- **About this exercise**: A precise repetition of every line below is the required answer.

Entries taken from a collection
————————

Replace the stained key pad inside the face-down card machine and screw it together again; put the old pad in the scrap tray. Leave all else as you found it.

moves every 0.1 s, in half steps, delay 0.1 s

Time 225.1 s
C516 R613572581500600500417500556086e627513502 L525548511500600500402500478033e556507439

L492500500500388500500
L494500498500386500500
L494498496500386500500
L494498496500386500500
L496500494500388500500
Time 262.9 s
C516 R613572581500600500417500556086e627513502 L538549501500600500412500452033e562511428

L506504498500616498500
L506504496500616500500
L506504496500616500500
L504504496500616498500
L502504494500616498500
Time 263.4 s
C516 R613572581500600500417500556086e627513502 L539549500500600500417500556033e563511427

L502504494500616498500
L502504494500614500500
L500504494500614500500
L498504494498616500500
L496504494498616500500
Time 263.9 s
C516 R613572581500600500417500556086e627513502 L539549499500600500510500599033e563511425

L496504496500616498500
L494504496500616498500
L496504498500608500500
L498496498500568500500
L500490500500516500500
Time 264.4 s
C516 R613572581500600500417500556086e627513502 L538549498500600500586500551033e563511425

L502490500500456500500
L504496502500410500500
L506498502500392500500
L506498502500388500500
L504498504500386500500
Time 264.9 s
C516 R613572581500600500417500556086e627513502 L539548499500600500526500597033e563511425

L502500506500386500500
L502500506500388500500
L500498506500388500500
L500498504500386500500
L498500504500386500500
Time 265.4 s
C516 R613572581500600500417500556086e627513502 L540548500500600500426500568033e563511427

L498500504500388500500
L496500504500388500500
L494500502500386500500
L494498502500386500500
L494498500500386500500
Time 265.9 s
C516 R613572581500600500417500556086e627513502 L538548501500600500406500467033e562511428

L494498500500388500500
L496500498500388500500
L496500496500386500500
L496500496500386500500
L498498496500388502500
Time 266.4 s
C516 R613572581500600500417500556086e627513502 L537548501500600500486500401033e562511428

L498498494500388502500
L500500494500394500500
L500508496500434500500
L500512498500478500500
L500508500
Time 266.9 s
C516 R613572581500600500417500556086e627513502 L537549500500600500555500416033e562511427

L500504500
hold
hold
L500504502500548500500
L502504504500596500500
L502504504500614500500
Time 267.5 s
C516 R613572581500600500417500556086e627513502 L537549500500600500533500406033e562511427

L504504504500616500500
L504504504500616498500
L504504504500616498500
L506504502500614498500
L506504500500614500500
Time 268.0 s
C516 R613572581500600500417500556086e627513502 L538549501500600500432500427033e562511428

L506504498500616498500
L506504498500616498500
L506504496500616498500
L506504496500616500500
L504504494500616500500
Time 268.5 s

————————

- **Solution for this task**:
Replace the stained key pad inside the face-down card machine and screw it together again; put the old pad in the scrap tray. Leave all else as you found it.

moves every 0.1 s, in half steps, delay 0.1 s

Time 225.1 s
C516 R613572581500600500417500556086e627513502 L525548511500600500402500478033e556507439

L492500500500388500500
L494500498500386500500
L494498496500386500500
L494498496500386500500
L496500494500388500500
Time 262.9 s
C516 R613572581500600500417500556086e627513502 L538549501500600500412500452033e562511428

L506504498500616498500
L506504496500616500500
L506504496500616500500
L504504496500616498500
L502504494500616498500
Time 263.4 s
C516 R613572581500600500417500556086e627513502 L539549500500600500417500556033e563511427

L502504494500616498500
L502504494500614500500
L500504494500614500500
L498504494498616500500
L496504494498616500500
Time 263.9 s
C516 R613572581500600500417500556086e627513502 L539549499500600500510500599033e563511425

L496504496500616498500
L494504496500616498500
L496504498500608500500
L498496498500568500500
L500490500500516500500
Time 264.4 s
C516 R613572581500600500417500556086e627513502 L538549498500600500586500551033e563511425

L502490500500456500500
L504496502500410500500
L506498502500392500500
L506498502500388500500
L504498504500386500500
Time 264.9 s
C516 R613572581500600500417500556086e627513502 L539548499500600500526500597033e563511425

L502500506500386500500
L502500506500388500500
L500498506500388500500
L500498504500386500500
L498500504500386500500
Time 265.4 s
C516 R613572581500600500417500556086e627513502 L540548500500600500426500568033e563511427

L498500504500388500500
L496500504500388500500
L494500502500386500500
L494498502500386500500
L494498500500386500500
Time 265.9 s
C516 R613572581500600500417500556086e627513502 L538548501500600500406500467033e562511428

L494498500500388500500
L496500498500388500500
L496500496500386500500
L496500496500386500500
L498498496500388502500
Time 266.4 s
C516 R613572581500600500417500556086e627513502 L537548501500600500486500401033e562511428

L498498494500388502500
L500500494500394500500
L500508496500434500500
L500512498500478500500
L500508500
Time 266.9 s
C516 R613572581500600500417500556086e627513502 L537549500500600500555500416033e562511427

L500504500
hold
hold
L500504502500548500500
L502504504500596500500
L502504504500614500500
Time 267.5 s
C516 R613572581500600500417500556086e627513502 L537549500500600500533500406033e562511427

L504504504500616500500
L504504504500616498500
L504504504500616498500
L506504502500614498500
L506504500500614500500
Time 268.0 s
C516 R613572581500600500417500556086e627513502 L538549501500600500432500427033e562511428

L506504498500616498500
L506504498500616498500
L506504496500616498500
L506504496500616500500
L504504494500616500500
Time 268.5 s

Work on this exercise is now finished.